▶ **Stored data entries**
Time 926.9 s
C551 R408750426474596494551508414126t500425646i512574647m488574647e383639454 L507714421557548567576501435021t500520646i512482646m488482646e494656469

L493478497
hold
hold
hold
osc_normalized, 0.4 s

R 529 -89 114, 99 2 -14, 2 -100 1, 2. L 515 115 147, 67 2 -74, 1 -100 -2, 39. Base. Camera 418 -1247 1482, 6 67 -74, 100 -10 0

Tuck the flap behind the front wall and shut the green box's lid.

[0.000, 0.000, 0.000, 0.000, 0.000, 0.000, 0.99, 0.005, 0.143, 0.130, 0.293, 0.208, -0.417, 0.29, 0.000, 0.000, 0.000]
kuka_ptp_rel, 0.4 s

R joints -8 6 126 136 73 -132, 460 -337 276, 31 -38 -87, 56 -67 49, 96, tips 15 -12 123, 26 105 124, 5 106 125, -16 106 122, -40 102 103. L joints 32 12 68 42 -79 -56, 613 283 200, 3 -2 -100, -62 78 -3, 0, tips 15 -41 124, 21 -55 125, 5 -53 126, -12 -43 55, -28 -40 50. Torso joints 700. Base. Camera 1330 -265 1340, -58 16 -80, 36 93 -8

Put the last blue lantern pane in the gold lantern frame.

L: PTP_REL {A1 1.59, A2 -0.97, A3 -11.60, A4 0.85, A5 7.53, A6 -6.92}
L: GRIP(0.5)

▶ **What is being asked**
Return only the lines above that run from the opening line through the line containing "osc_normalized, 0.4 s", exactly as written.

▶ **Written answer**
Time 926.9 s
C551 R408750426474596494551508414126t500425646i512574647m488574647e383639454 L507714421557548567576501435021t500520646i512482646m488482646e494656469

L493478497
hold
hold
hold
osc_normalized, 0.4 s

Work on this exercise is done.